II The conference day

The first keynote

The conference started at sharp 8:15AM with Billy Bosworth, Datastax CEO, opening the show. He explained why in this new digital area of always online businesses, Cassandra high availability and quick response time is the perfect match. He then displayed a Gaussian curve with 20% of legacy systems using traditional SQL solutions on the left, 20% of bleeding-edge NoSQL technologies used by early adopters and techies on the right and the big belly of 60% in the middle consisting of running applications shifting to NoSQL paradigm and how Cassandra can/should address those.

Interestingly enough, he gave some examples of real production use cases powered by Cassandra. He invited Jef Ludwig, VP Engineering of Sony Network Entertainment, on stage to explain how Datastax helps them to power all Sony Entertainment data platform. That was a very strong reference for Cassandra being a rock solid OLTP solution that scale.

The next special guest invited on stage is even more surprising: Yi Li, CEO of Orbeus. This small Californian start-up is developing an awesome digital image recognition service. Yi did a quick live demo for the audience with her application, recognising the sex, age and mood of any face captured by her Ipad camera, among other features. Truly amazing. This demo is quite lengthy though.

I think Datastax made a great moves showcasing such start-up companies. It’s a clear message there: “You are a small start-up. If you enroll in our start-up program, you may get a free showcase at one of the biggest NoSQL conference in the US“. Nice, isn’t it?

The tech keynote

Second keynote was presented by Jonathan Ellis, co-founder of Datastax and chairman of the Apache Cassandra project. He announced the fresh release of the so awaited Cassandra 2.1 and is listing through new features of this version.

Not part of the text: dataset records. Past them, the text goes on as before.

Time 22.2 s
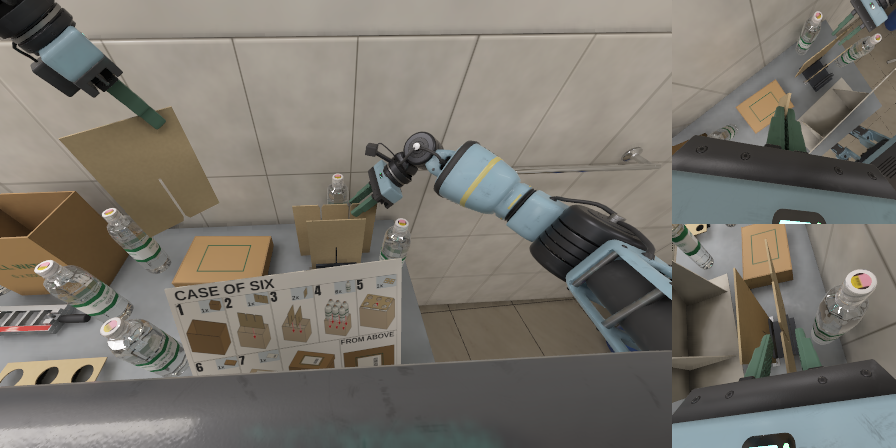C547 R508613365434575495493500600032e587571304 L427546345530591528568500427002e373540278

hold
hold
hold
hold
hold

First for developers, introduction of the new “User Defined Type” (UDT). It’s basically a custom type you define statically to nest arbitrary types inside. You can even nest UDT inside UDT. The most common given example is an user having an address UDT comprising street name, street number, state and zip code. With this new feature it’ll be dead easy to save JSON messages inside Cassandra.

The second interesting feature for developers are static columns. They are called static because they are defined on a clustered table (table having a compound primary key) and they relate to the partition key only. All static columns are shared among all clustered data. To clarify the concept, think about a blog post with comments. The blog post title, author, creation date and content would be static columns, with the post id as partition key. The clustered data are people comments on the post, with clustering columns being the date of the comment.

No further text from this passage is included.